Chef Jessie (2).jpg

Chef Jessie Ayala

A simple passion
 
 
 
 
My history

I have simple passion.  Great food.  My personal belief is that you can create delicious food using very simple ingredients.  The key is what ingredients you use, not how many. While my schooling tought me French cuisine and cooking, I lean towards Italian and Mediterianian flavors in my cooking.  I love to add in different elements to make each dish unique.  

 

 

 

My passion for food started in high school.  My home economics teacher recognized my potential and invited me to chaperone a tour of the South Seattle Community College Culinary Arts program. I enrolled the next quarter and started on my food adventure. While attending Culinary School, I gained experience working at the Columbia Tower Club, Chandlers and The Crab Pot in Seatte.
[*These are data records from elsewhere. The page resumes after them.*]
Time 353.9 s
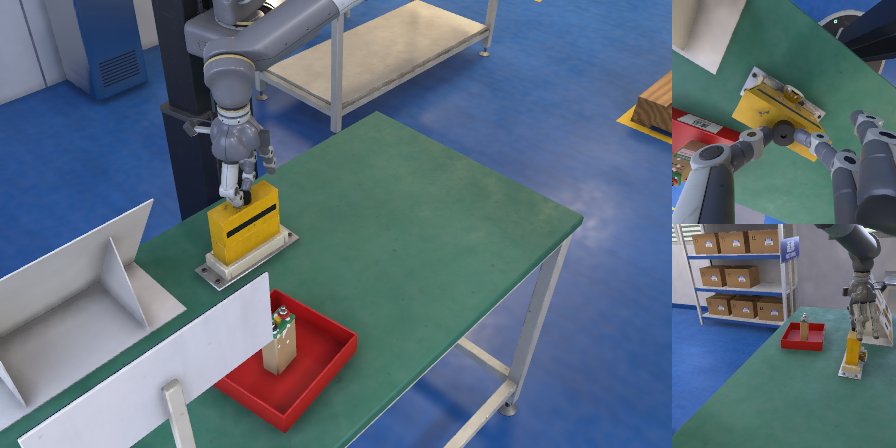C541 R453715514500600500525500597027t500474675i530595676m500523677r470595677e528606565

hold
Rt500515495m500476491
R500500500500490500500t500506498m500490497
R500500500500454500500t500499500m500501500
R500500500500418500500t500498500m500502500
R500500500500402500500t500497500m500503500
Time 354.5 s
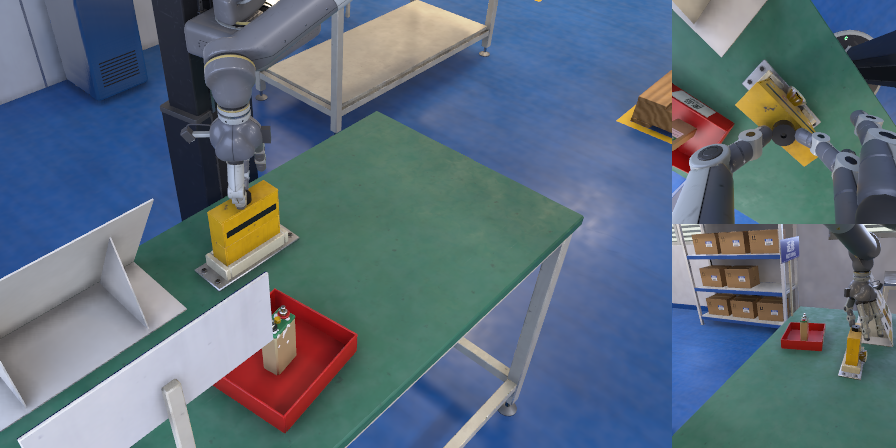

Once I completed the program I was offered a position as the chef at my aunt's Bed and Breakfast in Prosser, WA.  This concpet was well ahead of it's time.  I was able to create French style cuisine and work with local wineries to make wine pairings.  At the time, Prosser only had around 4 wineries (it now has somewhere in the neighborhood of 35). While there, I was voted Lower Valley's Favorite Chef.  Since then, I have built my reputation on quality and flavor.  My wife and I opened our own restaurant in downtown Prosser in 2010.  Tuscany Downtown served rustic bistro style Italan cuisine.  We specialized in wine and food pairings and made great partnerships with the local wineries.  While we decided to close the restaurant in 2013 we continue to be passionate about the food we created and the relationships we formed with the local businesses, residents and tourists. 

 

After returning to the Prosser area on several visits, we realized how missed Tuscany Downtown is.  People crave the simple but impactful flavors.  So, we decided to bring those flavors back in the form of a mobile bistro and catering company.  That is how Ciao Wagon came to be.  In 2020 we were approached and committed to the idea of opening a restaurant in the new Osprey Point Marketplace going in at the Port of Pasco once construction is complete.  We are still committed to this and plan to open Ciao Kitchen as a casual fine dining restauraunt and full bar. 

 

In 2020 I was diagnoed with COVID Pnuemonia and spent 2 months in the hospital and in an induced coma for some of that time being on a resperator.  I was given a a very dim prognosis and the oppurtunity to recieve ECMO as an experimental treatment.  After recieving that treatment, my recovery began.  While in the hospital, all I had was time to think.  My passion for food was renewed and refreshed.  I was mentally making recepies and plans for the future.  Recovery has been difficult but rewarding as I have had much to be grateful for and much to look forward to.  In the summer of 2021 we were approached by a local building owner about possibily opening a location in downtown Pasco.  We thought this would be a fantastic oppurtunity to offer some of our favorite Ciao Wagon dishes on a regular consistant basis to our customer base. Ciao Trattoria was born.  The Trrattoria is a fresh food served quickly concept with the ability to eat in.